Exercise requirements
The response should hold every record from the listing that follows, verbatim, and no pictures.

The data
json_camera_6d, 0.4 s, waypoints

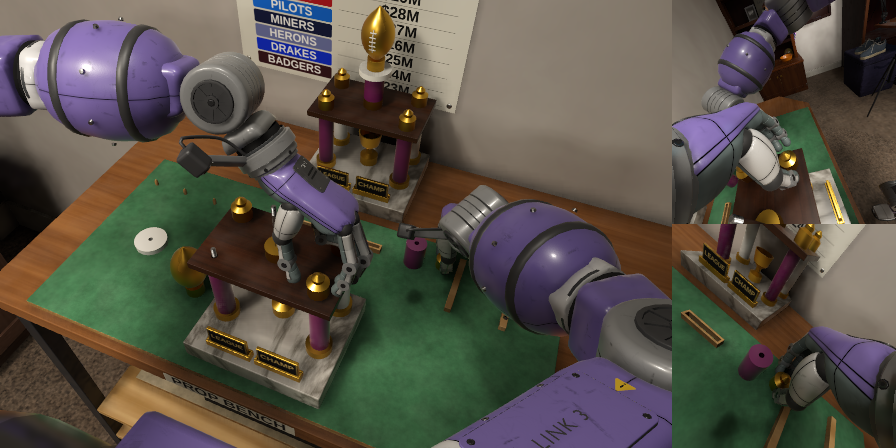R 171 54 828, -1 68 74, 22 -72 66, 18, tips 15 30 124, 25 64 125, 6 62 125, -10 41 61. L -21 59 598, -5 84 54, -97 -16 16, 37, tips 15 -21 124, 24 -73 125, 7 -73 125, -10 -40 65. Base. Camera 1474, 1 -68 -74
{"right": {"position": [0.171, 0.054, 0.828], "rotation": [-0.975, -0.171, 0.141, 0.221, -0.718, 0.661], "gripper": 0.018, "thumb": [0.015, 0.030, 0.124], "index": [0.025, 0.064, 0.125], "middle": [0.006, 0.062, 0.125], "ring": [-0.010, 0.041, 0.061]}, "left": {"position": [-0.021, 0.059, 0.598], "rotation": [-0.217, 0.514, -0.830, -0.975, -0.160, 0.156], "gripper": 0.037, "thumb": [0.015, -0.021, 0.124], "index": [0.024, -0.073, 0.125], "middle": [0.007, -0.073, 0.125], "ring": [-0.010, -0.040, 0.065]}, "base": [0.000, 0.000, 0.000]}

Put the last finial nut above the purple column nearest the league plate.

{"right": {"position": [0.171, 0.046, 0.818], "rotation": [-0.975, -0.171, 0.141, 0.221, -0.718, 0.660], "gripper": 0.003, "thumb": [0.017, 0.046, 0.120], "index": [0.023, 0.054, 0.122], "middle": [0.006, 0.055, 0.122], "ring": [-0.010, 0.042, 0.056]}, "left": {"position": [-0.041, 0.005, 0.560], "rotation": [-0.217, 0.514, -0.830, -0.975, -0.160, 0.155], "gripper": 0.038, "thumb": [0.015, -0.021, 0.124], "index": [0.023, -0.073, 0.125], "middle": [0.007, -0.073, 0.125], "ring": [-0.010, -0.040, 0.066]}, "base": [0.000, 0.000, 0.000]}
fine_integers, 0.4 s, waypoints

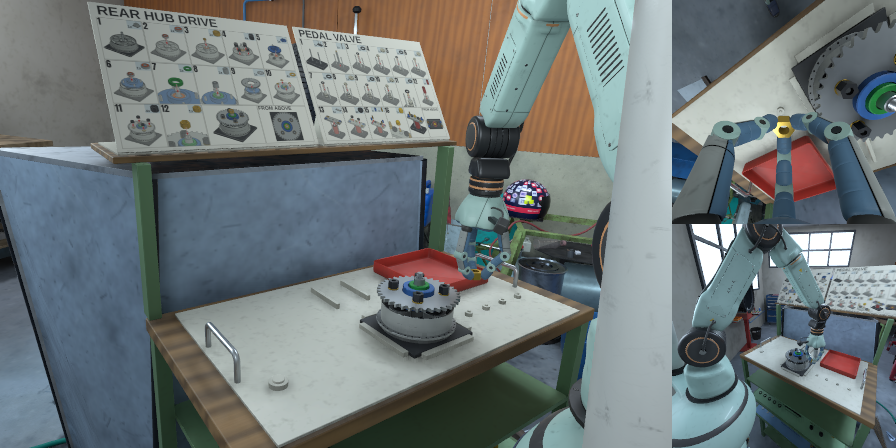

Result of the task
json_camera_6d, 0.4 s, waypoints

R 171 54 828, -1 68 74, 22 -72 66, 18, tips 15 30 124, 25 64 125, 6 62 125, -10 41 61. L -21 59 598, -5 84 54, -97 -16 16, 37, tips 15 -21 124, 24 -73 125, 7 -73 125, -10 -40 65. Base. Camera 1474, 1 -68 -74
{"right": {"position": [0.171, 0.054, 0.828], "rotation": [-0.975, -0.171, 0.141, 0.221, -0.718, 0.661], "gripper": 0.018, "thumb": [0.015, 0.030, 0.124], "index": [0.025, 0.064, 0.125], "middle": [0.006, 0.062, 0.125], "ring": [-0.010, 0.041, 0.061]}, "left": {"position": [-0.021, 0.059, 0.598], "rotation": [-0.217, 0.514, -0.830, -0.975, -0.160, 0.156], "gripper": 0.037, "thumb": [0.015, -0.021, 0.124], "index": [0.024, -0.073, 0.125], "middle": [0.007, -0.073, 0.125], "ring": [-0.010, -0.040, 0.065]}, "base": [0.000, 0.000, 0.000]}

Put the last finial nut above the purple column nearest the league plate.

{"right": {"position": [0.171, 0.046, 0.818], "rotation": [-0.975, -0.171, 0.141, 0.221, -0.718, 0.660], "gripper": 0.003, "thumb": [0.017, 0.046, 0.120], "index": [0.023, 0.054, 0.122], "middle": [0.006, 0.055, 0.122], "ring": [-0.010, 0.042, 0.056]}, "left": {"position": [-0.041, 0.005, 0.560], "rotation": [-0.217, 0.514, -0.830, -0.975, -0.160, 0.155], "gripper": 0.038, "thumb": [0.015, -0.021, 0.124], "index": [0.023, -0.073, 0.125], "middle": [0.007, -0.073, 0.125], "ring": [-0.010, -0.040, 0.066]}, "base": [0.000, 0.000, 0.000]}
fine_integers, 0.4 s, waypoints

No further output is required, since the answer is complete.